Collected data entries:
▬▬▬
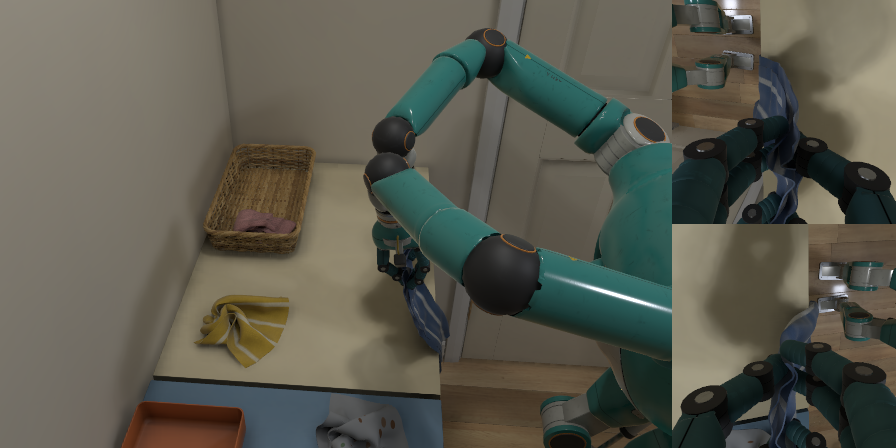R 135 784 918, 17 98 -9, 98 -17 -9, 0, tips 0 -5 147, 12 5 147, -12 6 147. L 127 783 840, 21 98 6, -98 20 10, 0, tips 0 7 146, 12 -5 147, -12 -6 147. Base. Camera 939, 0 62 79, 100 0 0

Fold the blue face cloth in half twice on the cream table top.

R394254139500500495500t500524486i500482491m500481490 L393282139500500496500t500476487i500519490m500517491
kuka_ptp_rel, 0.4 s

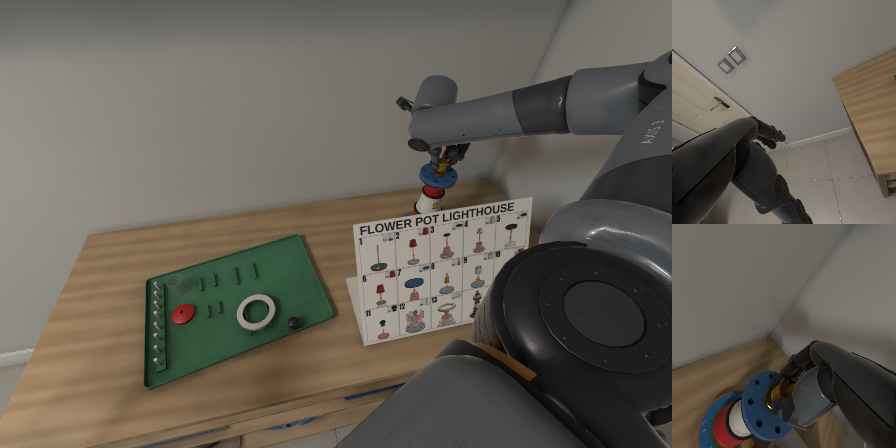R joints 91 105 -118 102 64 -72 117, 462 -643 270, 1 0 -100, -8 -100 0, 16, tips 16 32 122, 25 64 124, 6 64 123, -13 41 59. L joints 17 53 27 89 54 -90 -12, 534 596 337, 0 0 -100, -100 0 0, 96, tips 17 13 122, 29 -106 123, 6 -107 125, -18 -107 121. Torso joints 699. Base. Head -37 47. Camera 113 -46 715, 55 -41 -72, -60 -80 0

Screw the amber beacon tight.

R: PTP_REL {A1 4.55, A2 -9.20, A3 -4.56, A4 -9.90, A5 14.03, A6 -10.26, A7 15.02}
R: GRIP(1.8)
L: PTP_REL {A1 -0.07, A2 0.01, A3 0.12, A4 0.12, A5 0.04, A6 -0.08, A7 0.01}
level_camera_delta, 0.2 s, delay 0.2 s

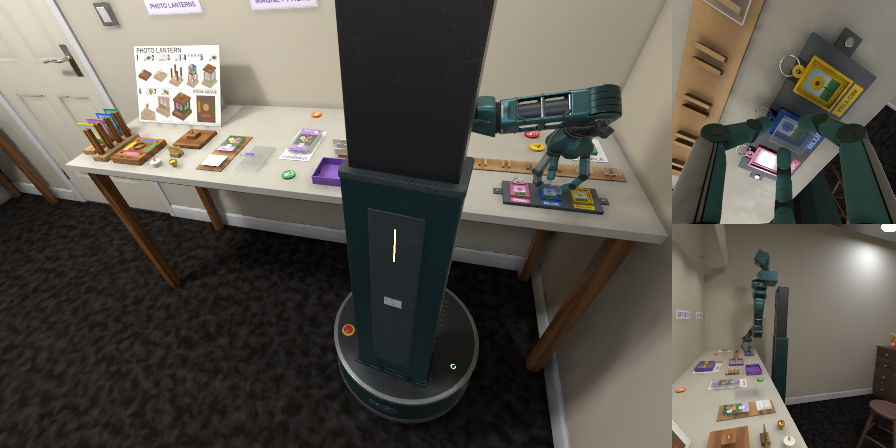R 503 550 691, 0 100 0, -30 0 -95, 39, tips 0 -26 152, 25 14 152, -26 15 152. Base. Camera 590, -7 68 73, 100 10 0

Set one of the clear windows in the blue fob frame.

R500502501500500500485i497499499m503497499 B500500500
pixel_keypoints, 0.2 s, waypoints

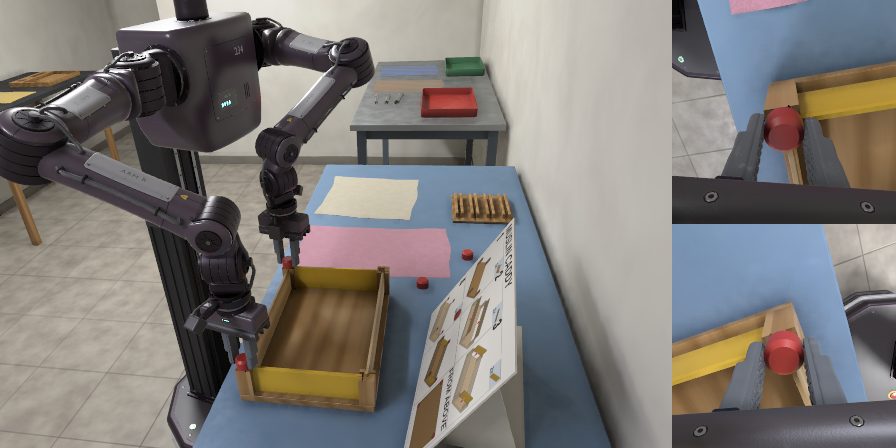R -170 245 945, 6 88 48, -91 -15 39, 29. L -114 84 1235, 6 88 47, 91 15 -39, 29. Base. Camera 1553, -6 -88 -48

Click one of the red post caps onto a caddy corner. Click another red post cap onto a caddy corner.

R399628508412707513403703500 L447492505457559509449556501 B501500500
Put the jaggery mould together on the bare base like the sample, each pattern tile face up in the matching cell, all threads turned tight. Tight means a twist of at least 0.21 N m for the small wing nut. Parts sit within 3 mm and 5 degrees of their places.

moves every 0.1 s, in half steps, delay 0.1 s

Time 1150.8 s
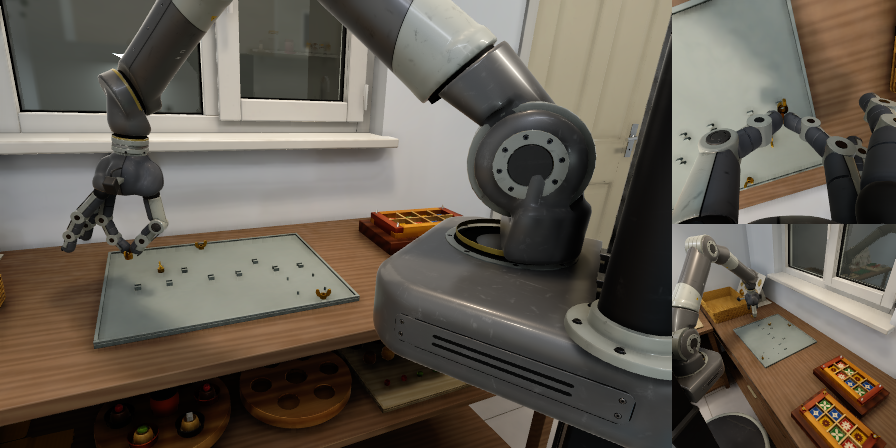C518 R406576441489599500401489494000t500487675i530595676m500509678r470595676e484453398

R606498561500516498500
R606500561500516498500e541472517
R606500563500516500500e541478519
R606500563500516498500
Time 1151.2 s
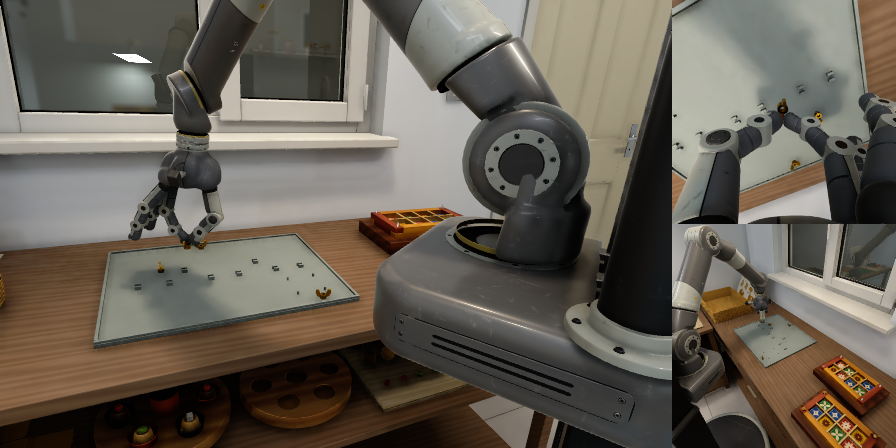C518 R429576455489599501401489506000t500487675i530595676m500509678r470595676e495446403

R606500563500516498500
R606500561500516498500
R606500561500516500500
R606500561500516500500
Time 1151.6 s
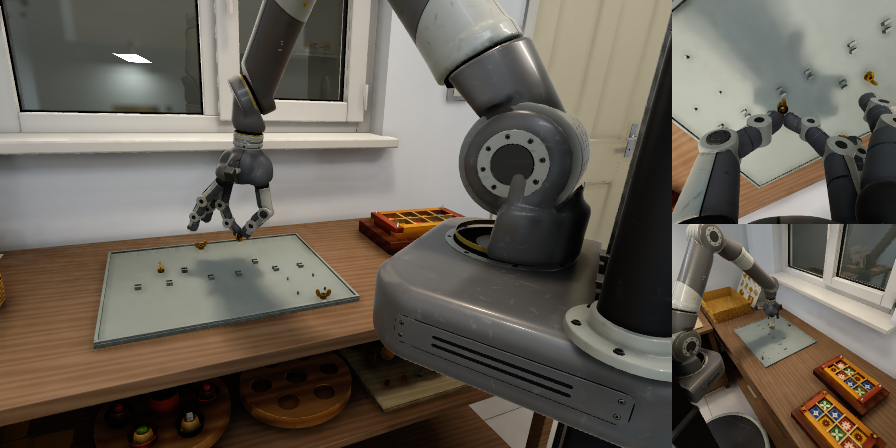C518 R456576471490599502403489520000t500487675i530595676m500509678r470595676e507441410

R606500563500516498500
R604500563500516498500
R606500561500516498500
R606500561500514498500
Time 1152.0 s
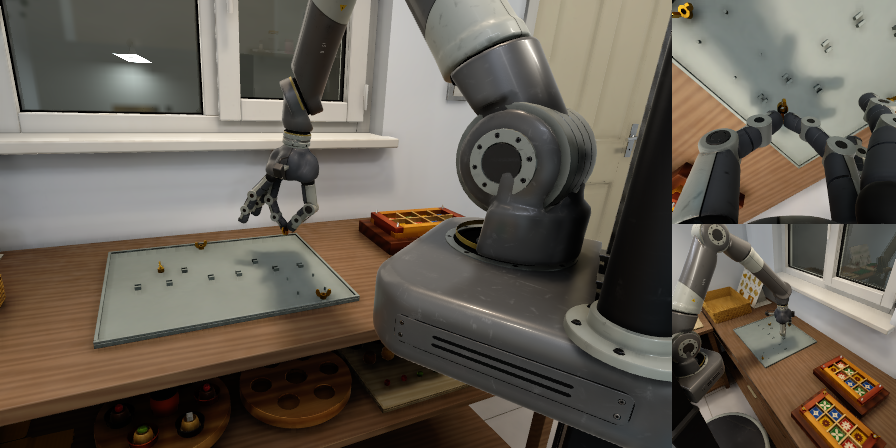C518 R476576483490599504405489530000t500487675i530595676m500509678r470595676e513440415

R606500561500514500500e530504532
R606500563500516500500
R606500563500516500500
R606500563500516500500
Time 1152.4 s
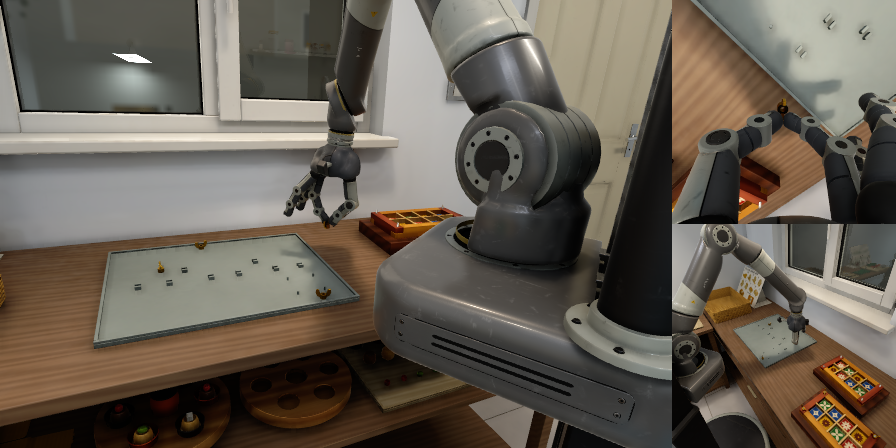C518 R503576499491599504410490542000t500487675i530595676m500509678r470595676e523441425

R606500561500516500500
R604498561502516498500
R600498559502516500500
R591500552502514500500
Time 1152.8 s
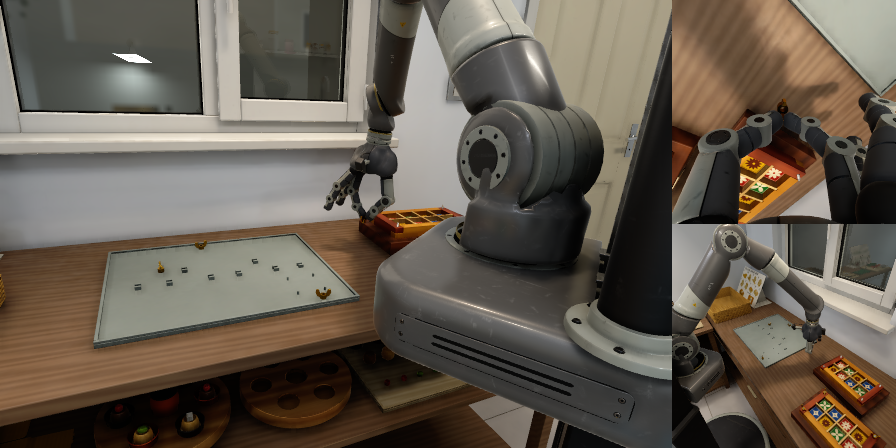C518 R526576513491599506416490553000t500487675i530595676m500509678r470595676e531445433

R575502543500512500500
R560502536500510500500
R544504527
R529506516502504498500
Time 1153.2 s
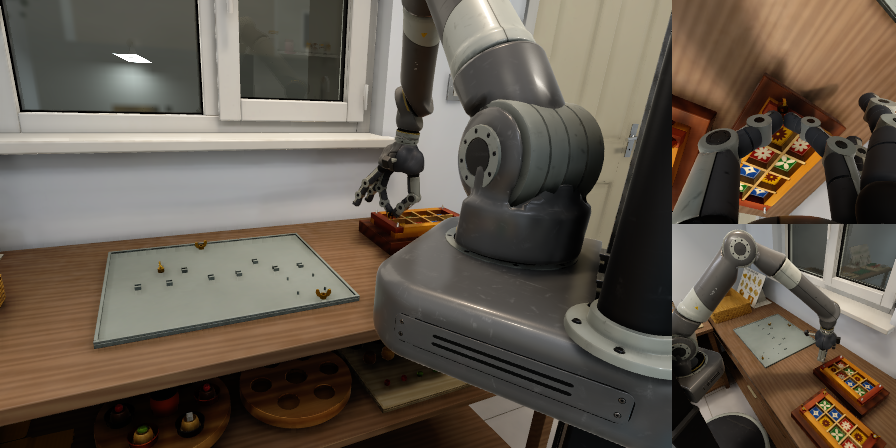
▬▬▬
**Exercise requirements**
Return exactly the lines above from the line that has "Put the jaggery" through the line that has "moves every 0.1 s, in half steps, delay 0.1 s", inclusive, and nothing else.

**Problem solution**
Put the jaggery mould together on the bare base like the sample, each pattern tile face up in the matching cell, all threads turned tight. Tight means a twist of at least 0.21 N m for the small wing nut. Parts sit within 3 mm and 5 degrees of their places.

moves every 0.1 s, in half steps, delay 0.1 s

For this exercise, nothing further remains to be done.